Adding new API that accepts resusable context. #196

jakubDoka · 2024-09-21T11:29:54Z

Sadly due to how the code was structured, I needed to change the `Env' fields so basically everything that was used was changed as well. I did not benchmark anything yet (work in progress).

Context -> https://bytecodealliance.zulipchat.com/#narrow/stream/217117-cranelift/topic/Using.20context.20for.20.60TargetIsa.3A.3Acompile_function.60

jakubDoka · 2024-09-24T11:31:18Z

I profiled the allocator a bit and I got rid of some hashmaps in favor of using the key as an index which improved things a little bit.

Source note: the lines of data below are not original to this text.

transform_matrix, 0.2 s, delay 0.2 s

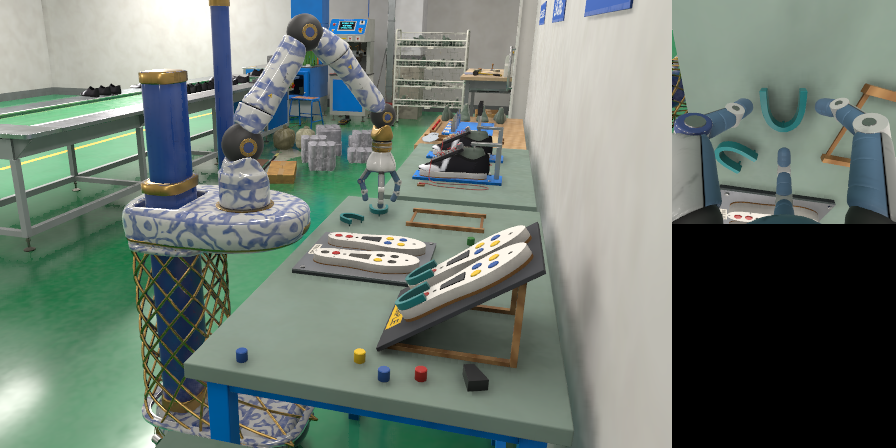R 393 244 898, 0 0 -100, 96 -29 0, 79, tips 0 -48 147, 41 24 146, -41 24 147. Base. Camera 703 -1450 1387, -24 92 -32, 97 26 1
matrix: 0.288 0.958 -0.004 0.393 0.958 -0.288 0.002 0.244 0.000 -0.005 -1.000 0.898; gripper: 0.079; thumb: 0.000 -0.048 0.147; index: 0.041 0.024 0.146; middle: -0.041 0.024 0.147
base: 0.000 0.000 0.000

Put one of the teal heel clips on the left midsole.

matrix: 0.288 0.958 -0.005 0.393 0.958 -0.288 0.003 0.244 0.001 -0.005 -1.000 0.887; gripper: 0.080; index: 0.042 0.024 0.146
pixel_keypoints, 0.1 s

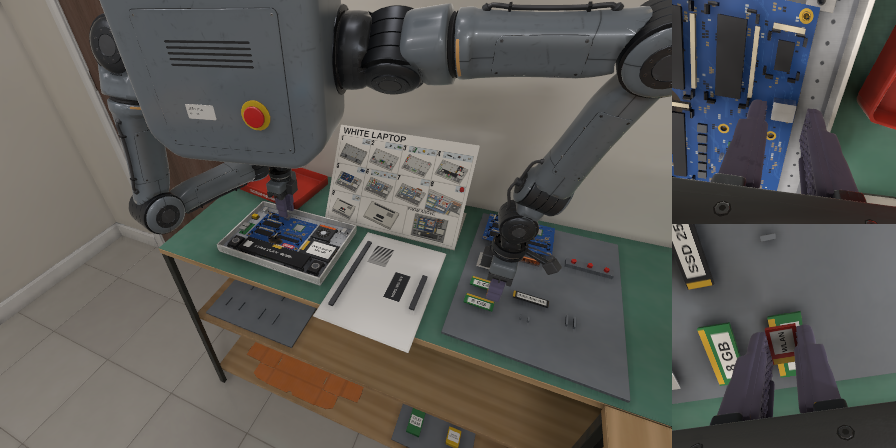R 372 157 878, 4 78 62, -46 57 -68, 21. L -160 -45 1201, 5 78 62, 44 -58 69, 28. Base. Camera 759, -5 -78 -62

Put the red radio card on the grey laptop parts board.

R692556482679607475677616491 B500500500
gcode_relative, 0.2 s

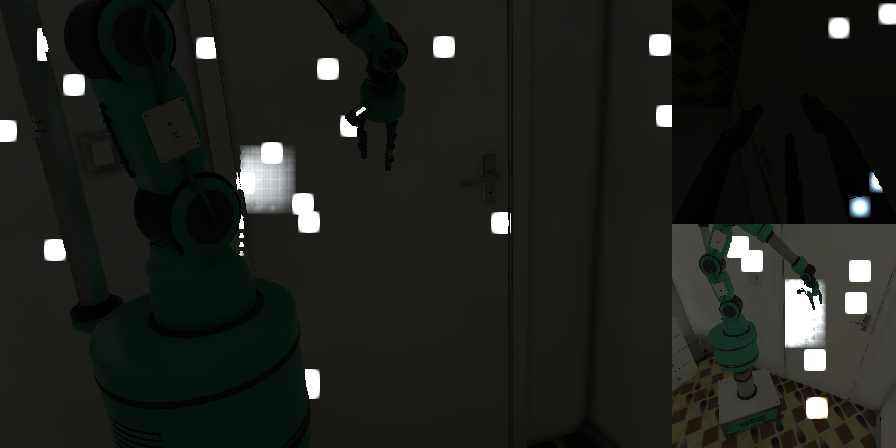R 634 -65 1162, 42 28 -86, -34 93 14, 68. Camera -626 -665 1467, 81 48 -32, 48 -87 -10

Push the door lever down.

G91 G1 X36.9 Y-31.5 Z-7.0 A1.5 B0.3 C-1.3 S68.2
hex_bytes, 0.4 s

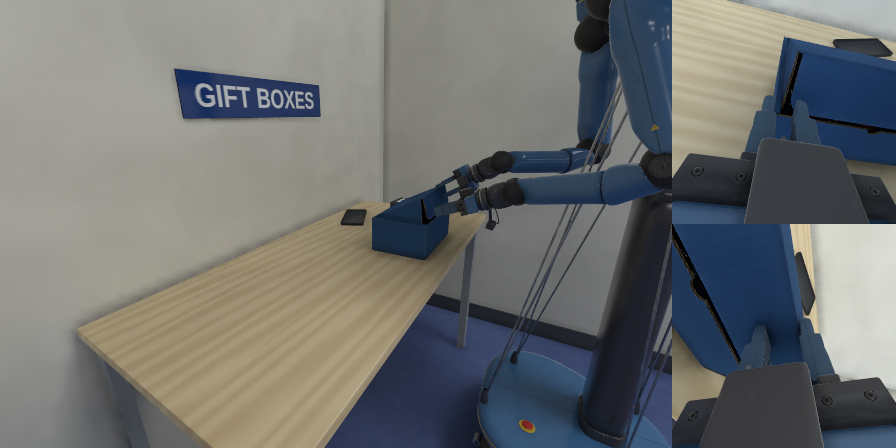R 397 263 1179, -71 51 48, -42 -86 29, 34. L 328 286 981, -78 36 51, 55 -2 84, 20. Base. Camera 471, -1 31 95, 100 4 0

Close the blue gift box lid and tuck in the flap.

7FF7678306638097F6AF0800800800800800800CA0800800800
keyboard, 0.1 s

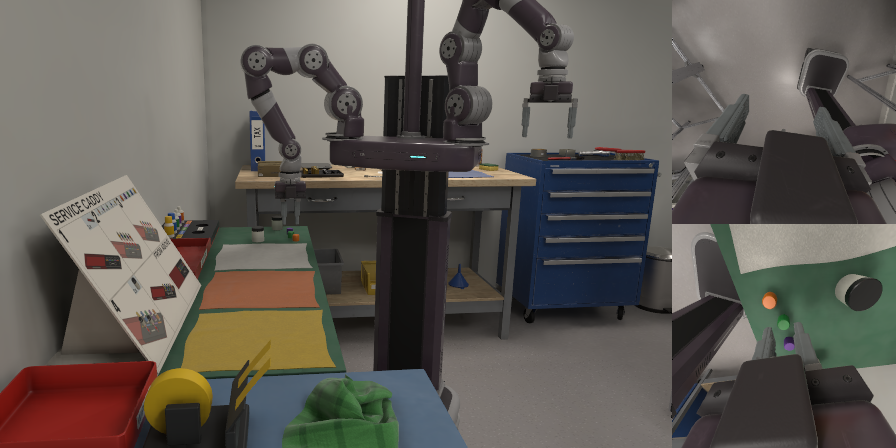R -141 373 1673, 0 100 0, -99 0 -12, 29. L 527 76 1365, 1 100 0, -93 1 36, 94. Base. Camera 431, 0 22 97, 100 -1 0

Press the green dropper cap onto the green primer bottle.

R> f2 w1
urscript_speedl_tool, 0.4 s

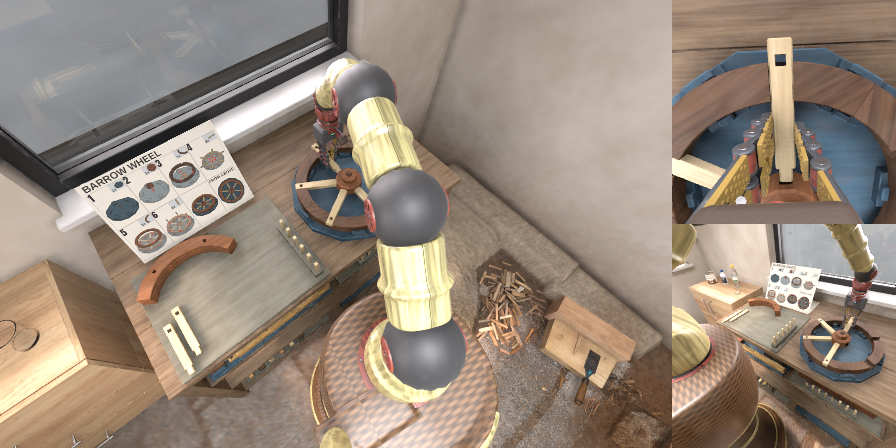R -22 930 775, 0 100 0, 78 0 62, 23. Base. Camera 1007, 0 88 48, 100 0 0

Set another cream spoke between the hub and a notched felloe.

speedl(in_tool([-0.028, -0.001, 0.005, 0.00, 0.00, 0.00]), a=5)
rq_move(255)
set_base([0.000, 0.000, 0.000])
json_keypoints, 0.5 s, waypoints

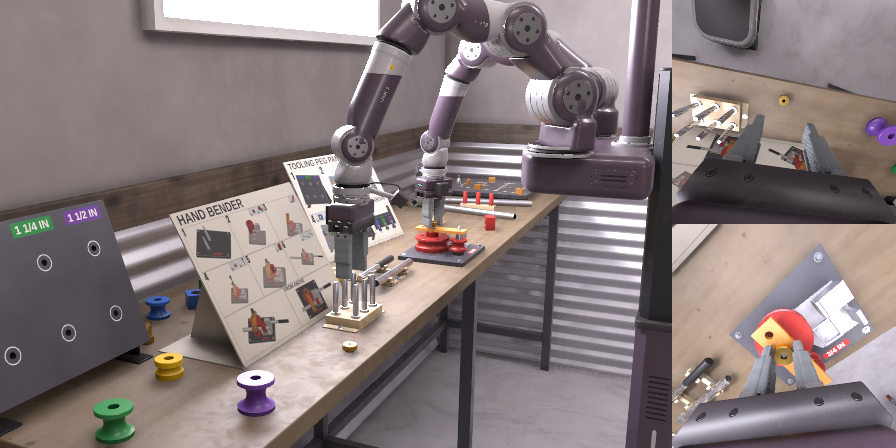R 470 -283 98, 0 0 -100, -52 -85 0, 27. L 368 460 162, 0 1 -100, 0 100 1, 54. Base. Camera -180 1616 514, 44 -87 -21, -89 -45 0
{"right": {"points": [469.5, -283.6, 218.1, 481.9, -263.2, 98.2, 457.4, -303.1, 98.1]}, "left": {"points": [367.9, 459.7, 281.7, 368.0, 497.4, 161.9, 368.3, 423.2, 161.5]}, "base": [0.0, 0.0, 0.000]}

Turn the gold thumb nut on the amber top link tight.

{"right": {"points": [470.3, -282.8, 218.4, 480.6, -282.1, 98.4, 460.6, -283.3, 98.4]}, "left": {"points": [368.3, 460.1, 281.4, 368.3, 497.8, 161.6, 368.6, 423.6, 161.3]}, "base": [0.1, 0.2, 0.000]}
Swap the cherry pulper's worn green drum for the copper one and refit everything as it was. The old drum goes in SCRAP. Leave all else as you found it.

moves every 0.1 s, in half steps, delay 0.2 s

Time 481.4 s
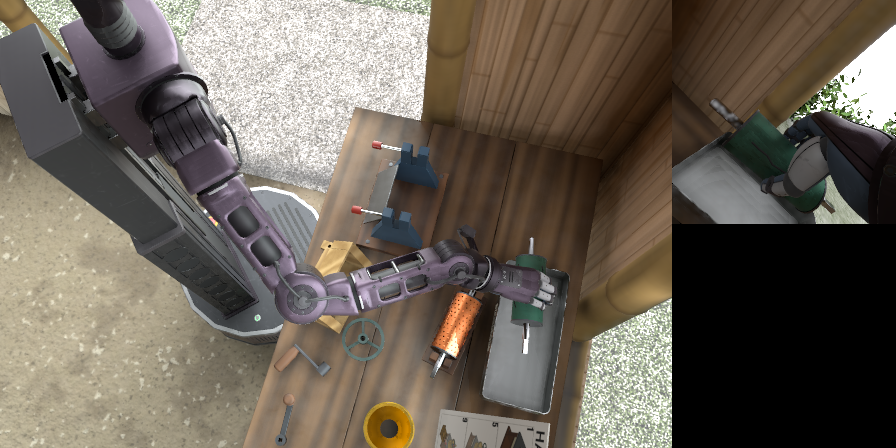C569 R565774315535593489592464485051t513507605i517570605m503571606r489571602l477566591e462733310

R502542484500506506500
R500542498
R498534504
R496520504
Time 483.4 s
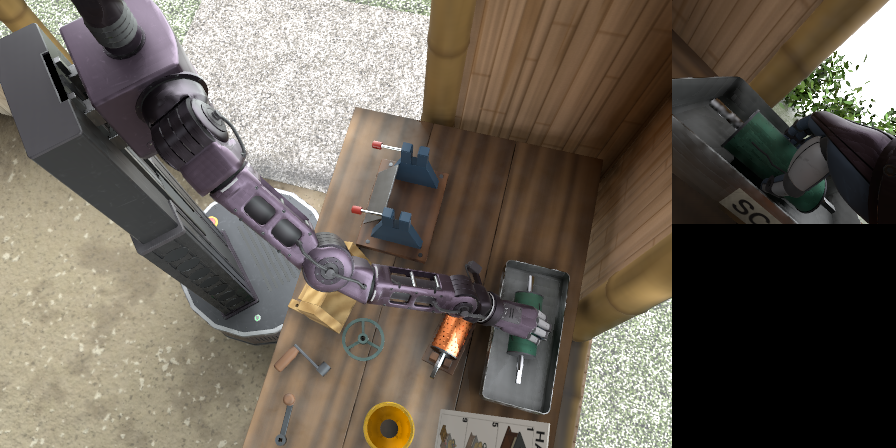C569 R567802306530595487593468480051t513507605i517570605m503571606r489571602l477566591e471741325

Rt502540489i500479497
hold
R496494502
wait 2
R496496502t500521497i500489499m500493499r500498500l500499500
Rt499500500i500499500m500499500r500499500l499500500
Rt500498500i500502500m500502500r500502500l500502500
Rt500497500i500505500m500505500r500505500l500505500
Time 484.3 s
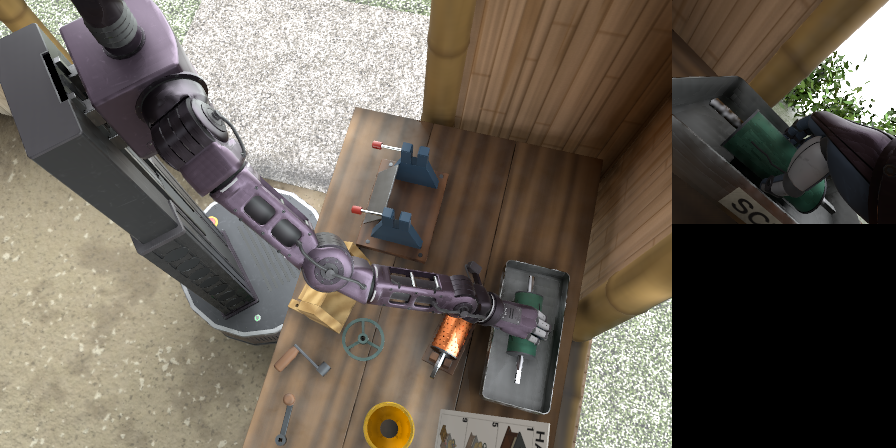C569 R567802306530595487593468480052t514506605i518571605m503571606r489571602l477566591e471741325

cfallin · 2024-09-24T15:50:31Z

@jakubDoka could you summarize with a perf measurement (Sightglass or hyperfine of wasmtime compile is OK) the overall compile-time effect of this?

jakubDoka · 2024-09-25T08:52:53Z

I had to run the bench separately because whatever I run last performs worse (if I run two identical programs, the first run always wins) (my CPU throttles)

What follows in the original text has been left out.